The gas well production control and monitoring system according to the present invention is based on the implementation of gas well shut-in and opening cycles by means of the actuation of choke 1 (see FIGS. 11, 13 and 14) by means of an actuator which is in communication with the control and monitoring unit 3. Said choke 1 has been specially designed for the implementation thereof in the automated control and monitoring system of the present invention (FIG. 11) and possesses a dual function, since it not only acts as a choke but also as a shut-in means (valve). This choke 1 according to the present invention has the advantage that it can be used in existing installations without the need for modifications, for example, it can be used in the existing orifice choke in the installation.


The choke 1 according to the present invention (FIG. 11) comprises a main body 1.1 featuring integrated connecting means 1.2, 1.2′, such as a flange, adapted to connect to the production tree 6 or other flow control component, such as a safety valve, on the one hand, and to the tubing 7 (LP) on the other, so that the choke 1 is conveniently located between the wellhead production tree 6 and the tubing 7 (see FIGS. 13 and 14). Preferably, the choke 1 is connected to a lateral branch of the wellhead production tree 6.

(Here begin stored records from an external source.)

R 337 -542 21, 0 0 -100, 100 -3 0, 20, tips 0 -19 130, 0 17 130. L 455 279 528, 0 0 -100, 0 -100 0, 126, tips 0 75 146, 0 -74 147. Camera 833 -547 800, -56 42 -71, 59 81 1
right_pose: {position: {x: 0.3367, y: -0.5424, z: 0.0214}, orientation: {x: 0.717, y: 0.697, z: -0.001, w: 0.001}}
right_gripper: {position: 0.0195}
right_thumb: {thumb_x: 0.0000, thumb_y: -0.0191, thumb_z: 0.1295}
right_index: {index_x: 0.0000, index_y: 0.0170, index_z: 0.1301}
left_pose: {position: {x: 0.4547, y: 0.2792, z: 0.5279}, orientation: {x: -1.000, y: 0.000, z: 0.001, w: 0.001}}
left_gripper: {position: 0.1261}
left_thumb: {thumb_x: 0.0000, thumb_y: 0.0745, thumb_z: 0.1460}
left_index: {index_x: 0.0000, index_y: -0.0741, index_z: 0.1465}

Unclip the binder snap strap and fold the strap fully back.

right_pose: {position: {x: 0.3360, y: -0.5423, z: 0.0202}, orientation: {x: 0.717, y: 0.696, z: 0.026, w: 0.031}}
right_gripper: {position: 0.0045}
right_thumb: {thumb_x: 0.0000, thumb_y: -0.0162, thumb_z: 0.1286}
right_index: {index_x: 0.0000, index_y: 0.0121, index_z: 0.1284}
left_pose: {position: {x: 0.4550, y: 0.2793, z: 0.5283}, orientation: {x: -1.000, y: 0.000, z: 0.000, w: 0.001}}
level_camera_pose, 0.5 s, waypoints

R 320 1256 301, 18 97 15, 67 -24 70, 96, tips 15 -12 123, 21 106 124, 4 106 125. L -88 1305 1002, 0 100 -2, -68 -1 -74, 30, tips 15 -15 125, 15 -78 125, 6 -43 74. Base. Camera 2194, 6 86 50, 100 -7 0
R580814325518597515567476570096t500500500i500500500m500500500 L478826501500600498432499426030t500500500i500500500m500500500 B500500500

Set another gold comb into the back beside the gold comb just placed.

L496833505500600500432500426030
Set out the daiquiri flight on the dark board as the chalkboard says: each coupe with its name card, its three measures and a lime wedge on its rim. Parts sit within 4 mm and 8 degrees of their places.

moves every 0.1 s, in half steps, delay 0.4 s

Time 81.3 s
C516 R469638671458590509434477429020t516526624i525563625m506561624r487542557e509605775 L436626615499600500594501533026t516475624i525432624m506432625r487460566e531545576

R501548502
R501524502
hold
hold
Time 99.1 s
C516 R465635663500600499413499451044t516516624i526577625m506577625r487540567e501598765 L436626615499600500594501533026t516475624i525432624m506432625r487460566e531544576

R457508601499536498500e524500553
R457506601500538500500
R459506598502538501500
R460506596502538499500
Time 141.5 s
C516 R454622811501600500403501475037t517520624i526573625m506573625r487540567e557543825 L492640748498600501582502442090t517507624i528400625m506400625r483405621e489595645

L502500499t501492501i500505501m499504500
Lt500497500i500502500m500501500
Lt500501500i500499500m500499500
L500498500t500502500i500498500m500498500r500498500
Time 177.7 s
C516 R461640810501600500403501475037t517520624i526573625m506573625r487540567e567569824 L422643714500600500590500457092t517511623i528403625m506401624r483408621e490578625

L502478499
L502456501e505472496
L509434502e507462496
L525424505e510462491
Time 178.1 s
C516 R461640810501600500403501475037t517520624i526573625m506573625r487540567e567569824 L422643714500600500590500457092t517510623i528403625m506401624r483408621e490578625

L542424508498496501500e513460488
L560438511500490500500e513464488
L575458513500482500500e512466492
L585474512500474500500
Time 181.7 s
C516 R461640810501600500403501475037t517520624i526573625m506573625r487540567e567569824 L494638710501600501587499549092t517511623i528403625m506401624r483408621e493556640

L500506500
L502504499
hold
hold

The choke body 1.1 is hollow and defines a through conduit 1.3 within which a calibrated orifice 1.4 is housed. Said calibrated orifice 1.4 is configured to house a hollow insert 1.5 (FIG. 12) which has a through conduit extending longitudinally and which is preferably made of a ceramic or tungsten carbide material or other material that withstands the operating conditions of high pressures, flow rates and corrosive fluids.


The calibrated orifice 1.4 has an elongated hollow body 1.4a with a through inner conduit 1.4b extending along the entire length thereof, and at one of its ends, it widens defining a bearing surface 1.4c. Conveniently, the external surface of the calibrated orifice 1.4 presents a perimeter flange 1.4d extending radially and on which sits a gasket 1.4e that allows sealing the calibrated orifice within the through conduit 1.3 of choke 1. In a preferred embodiment, the calibrated orifice 1.4 is inserted into a seat 1.13 of stem 1.10 of a conventional choke 1 (FIG. 13).

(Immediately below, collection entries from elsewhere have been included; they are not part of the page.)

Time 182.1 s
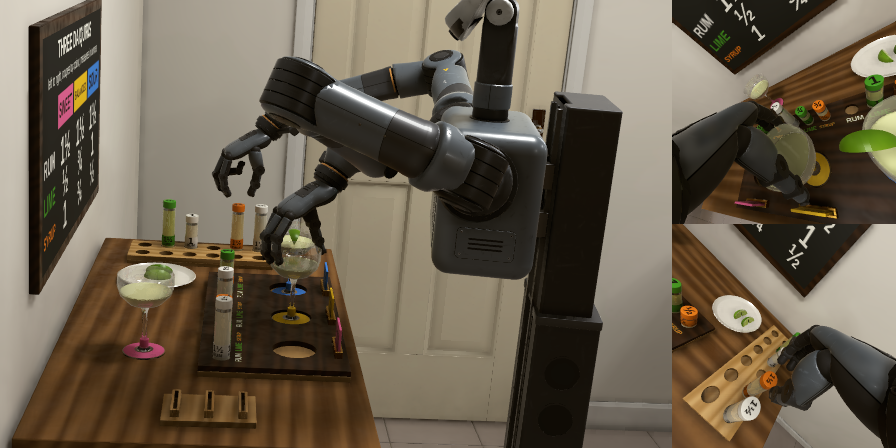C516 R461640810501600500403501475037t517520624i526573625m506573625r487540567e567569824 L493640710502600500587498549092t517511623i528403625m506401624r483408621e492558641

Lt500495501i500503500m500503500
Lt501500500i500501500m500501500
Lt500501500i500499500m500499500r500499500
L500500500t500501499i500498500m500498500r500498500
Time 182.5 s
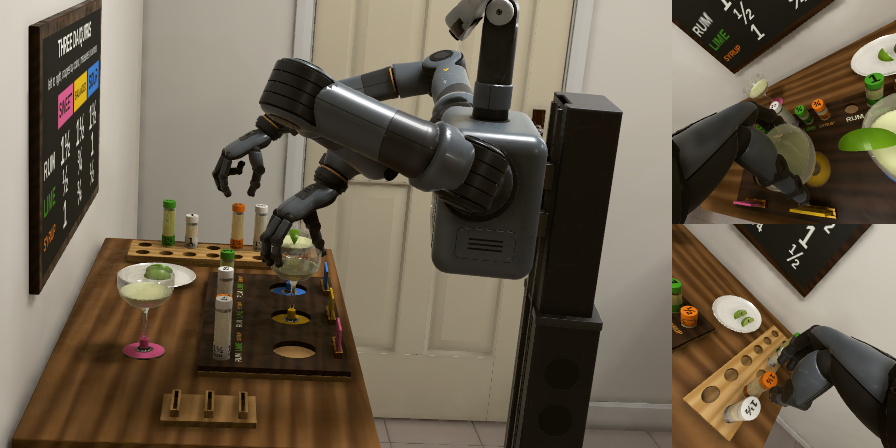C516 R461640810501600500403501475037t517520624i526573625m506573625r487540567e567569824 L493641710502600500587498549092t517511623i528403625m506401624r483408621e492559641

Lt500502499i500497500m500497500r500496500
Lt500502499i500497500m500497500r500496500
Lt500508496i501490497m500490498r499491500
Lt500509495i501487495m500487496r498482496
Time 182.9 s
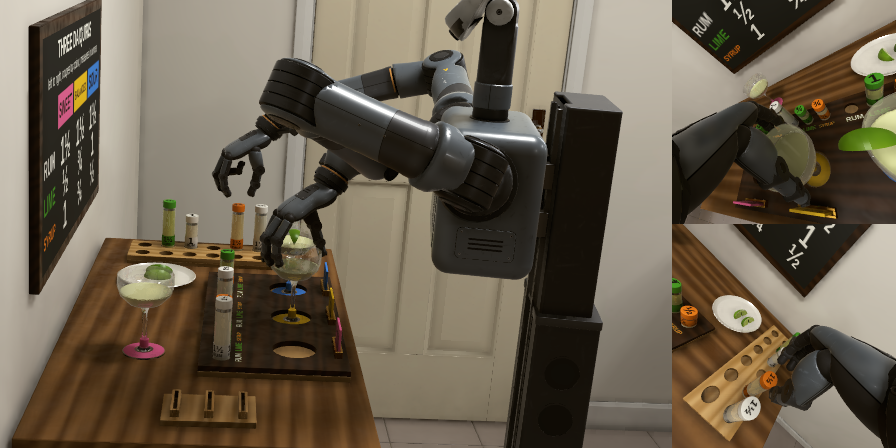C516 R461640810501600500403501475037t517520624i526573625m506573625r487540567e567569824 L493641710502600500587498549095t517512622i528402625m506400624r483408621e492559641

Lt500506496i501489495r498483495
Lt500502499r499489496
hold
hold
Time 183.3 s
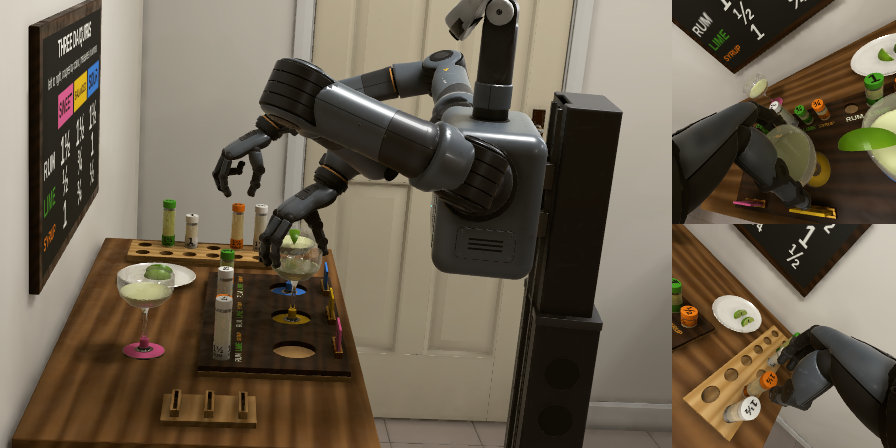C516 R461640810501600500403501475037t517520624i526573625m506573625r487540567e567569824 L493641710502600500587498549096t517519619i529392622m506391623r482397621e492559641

The choke body 1.1 comprises an upper end sealed with a plug 1.6 and a quick-connect nut 1.7 configured to receive an actuator 1.8, preferably a pneumatic actuator.


Said actuator 1.8 comprises a hollow actuator body 1.9 configured to house a compression spring 1.11 and to allow displacement in the direction of the axial axis of an actuating stem 1.10, which, in response to a pneumatic signal of choke 1 closing, moves against the spring 1.11 compressing it, while, in response to a pneumatic signal of choke 1 opening, it moves in the opposite direction decompressing said spring 1.11. Said actuating stem 1.10 has two ends: an actuating end and an opposite sealing end connected to a seal 1.12, so that when the actuating stem 1.8 moves in the direction of the axial axis towards the calibrated orifice, it partially or completely seals the calibrated orifice, acting as a choke or closing means (valve). The main objective of the configuration of choke 1 is to allow the conversion of a conventional positive choke into a choke on-off (see FIG. 11) without losing the “positive choke” functionality, which is very useful when automating the production by cyclic shut-in and opening of mature natural gas wells, since it does not require modifications of existing installations. In other words, the control and monitoring system of the present invention adapts to existing installations by using the same orifice choke existing in a conventional installation to insert the calibrated orifice 1.4 with the insert 1.5 in accordance with the present invention.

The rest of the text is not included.